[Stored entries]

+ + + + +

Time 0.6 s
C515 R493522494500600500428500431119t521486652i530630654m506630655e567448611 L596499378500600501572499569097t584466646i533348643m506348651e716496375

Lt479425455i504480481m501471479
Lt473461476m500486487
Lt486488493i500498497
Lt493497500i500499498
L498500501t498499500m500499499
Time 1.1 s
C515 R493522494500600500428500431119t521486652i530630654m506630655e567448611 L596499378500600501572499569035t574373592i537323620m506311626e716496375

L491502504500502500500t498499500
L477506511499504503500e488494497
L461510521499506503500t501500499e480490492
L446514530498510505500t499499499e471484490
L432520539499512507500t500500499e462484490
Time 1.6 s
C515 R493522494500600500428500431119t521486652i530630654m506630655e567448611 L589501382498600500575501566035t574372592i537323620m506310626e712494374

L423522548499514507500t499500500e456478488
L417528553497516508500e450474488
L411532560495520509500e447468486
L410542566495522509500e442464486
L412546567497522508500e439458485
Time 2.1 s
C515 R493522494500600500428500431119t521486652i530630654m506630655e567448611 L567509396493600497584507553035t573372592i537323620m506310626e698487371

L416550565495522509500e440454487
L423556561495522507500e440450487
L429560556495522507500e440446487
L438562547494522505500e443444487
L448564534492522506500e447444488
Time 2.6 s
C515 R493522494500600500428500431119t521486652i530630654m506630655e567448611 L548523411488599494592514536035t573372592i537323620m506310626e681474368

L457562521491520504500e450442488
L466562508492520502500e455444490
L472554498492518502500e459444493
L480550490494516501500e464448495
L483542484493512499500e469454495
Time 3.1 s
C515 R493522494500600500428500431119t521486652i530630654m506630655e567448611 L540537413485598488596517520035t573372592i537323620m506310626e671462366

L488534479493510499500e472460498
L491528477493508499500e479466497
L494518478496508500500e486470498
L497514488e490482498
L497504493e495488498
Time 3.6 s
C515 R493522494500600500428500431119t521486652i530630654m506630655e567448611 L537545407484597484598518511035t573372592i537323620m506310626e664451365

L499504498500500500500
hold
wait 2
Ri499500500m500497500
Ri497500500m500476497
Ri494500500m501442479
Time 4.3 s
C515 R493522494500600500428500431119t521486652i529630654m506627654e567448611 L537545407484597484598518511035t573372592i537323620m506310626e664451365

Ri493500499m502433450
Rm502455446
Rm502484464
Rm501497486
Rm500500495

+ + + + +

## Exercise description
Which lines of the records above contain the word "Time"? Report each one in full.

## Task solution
Time 0.6 s
Time 1.1 s
Time 1.6 s
Time 2.1 s
Time 2.6 s
Time 3.1 s
Time 3.6 s
Time 4.3 s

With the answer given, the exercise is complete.